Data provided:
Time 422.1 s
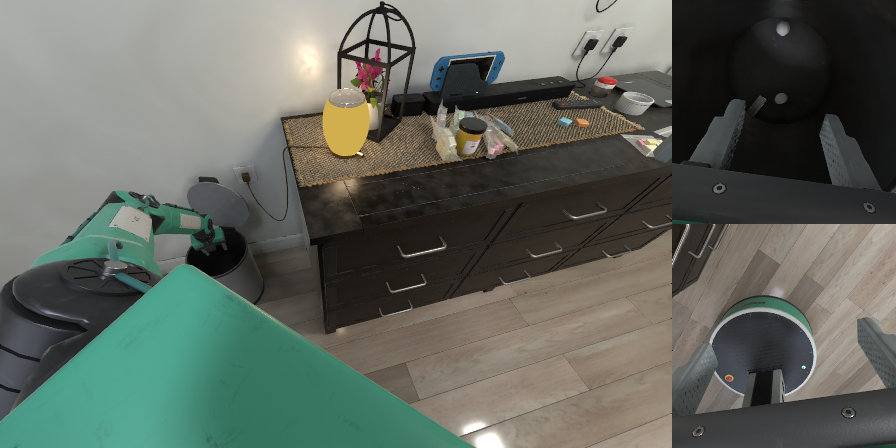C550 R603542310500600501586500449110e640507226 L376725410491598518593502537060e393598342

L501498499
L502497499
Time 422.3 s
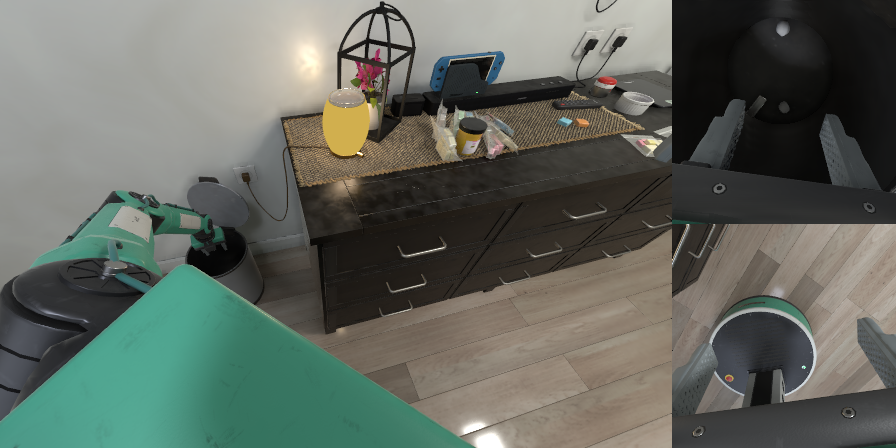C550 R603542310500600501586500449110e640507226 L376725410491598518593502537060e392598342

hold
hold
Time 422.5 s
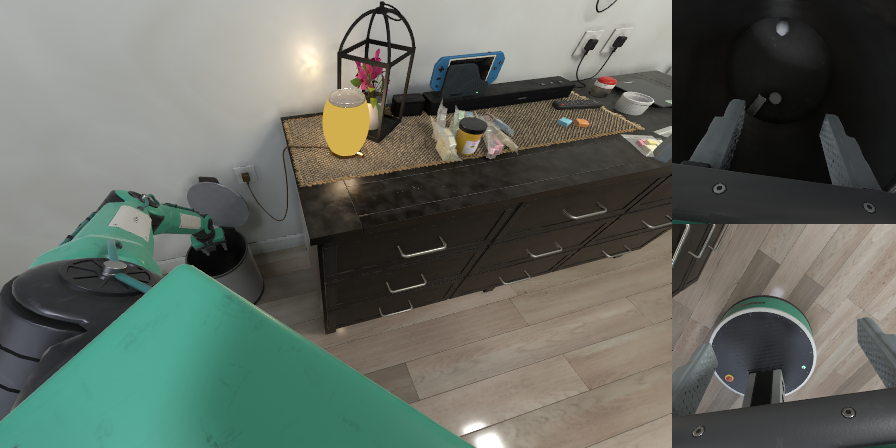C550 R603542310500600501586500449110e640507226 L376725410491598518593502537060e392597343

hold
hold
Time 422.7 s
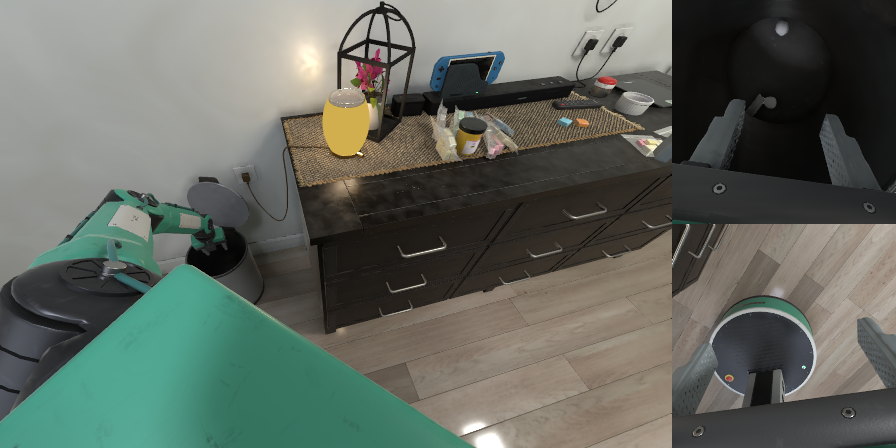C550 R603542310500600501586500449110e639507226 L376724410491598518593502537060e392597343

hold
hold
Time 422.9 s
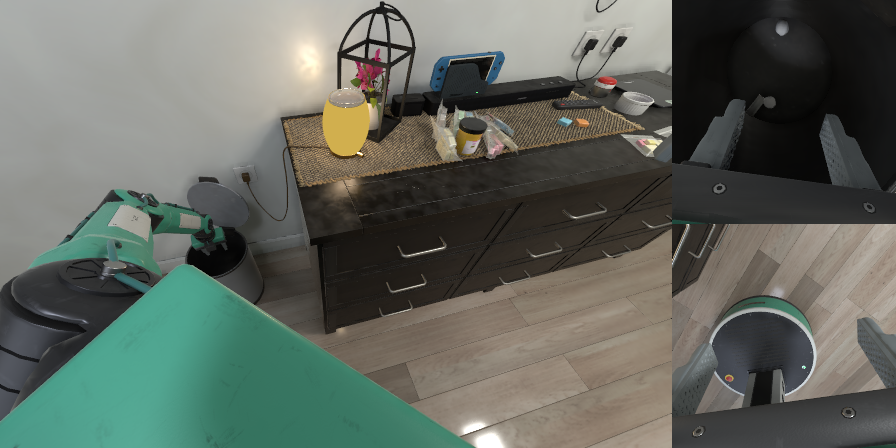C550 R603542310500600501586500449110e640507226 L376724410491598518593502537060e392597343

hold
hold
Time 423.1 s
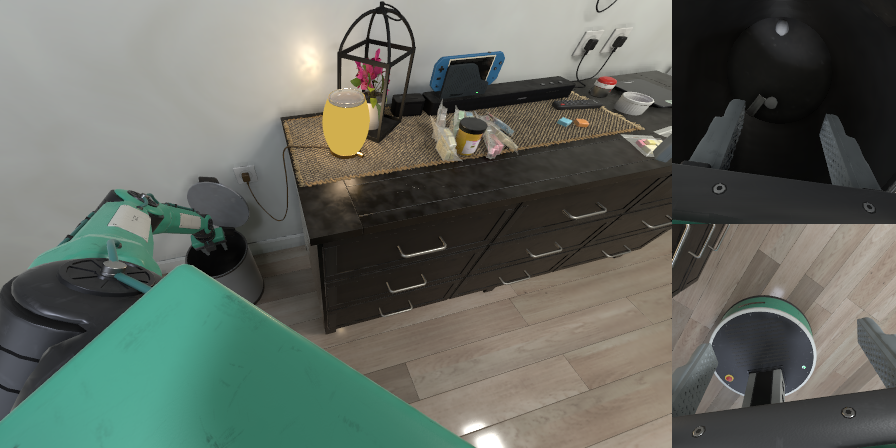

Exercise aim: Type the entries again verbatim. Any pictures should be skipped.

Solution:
Time 422.1 s
C550 R603542310500600501586500449110e640507226 L376725410491598518593502537060e393598342

L501498499
L502497499
Time 422.3 s
C550 R603542310500600501586500449110e640507226 L376725410491598518593502537060e392598342

hold
hold
Time 422.5 s
C550 R603542310500600501586500449110e640507226 L376725410491598518593502537060e392597343

hold
hold
Time 422.7 s
C550 R603542310500600501586500449110e639507226 L376724410491598518593502537060e392597343

hold
hold
Time 422.9 s
C550 R603542310500600501586500449110e640507226 L376724410491598518593502537060e392597343

hold
hold
Time 423.1 s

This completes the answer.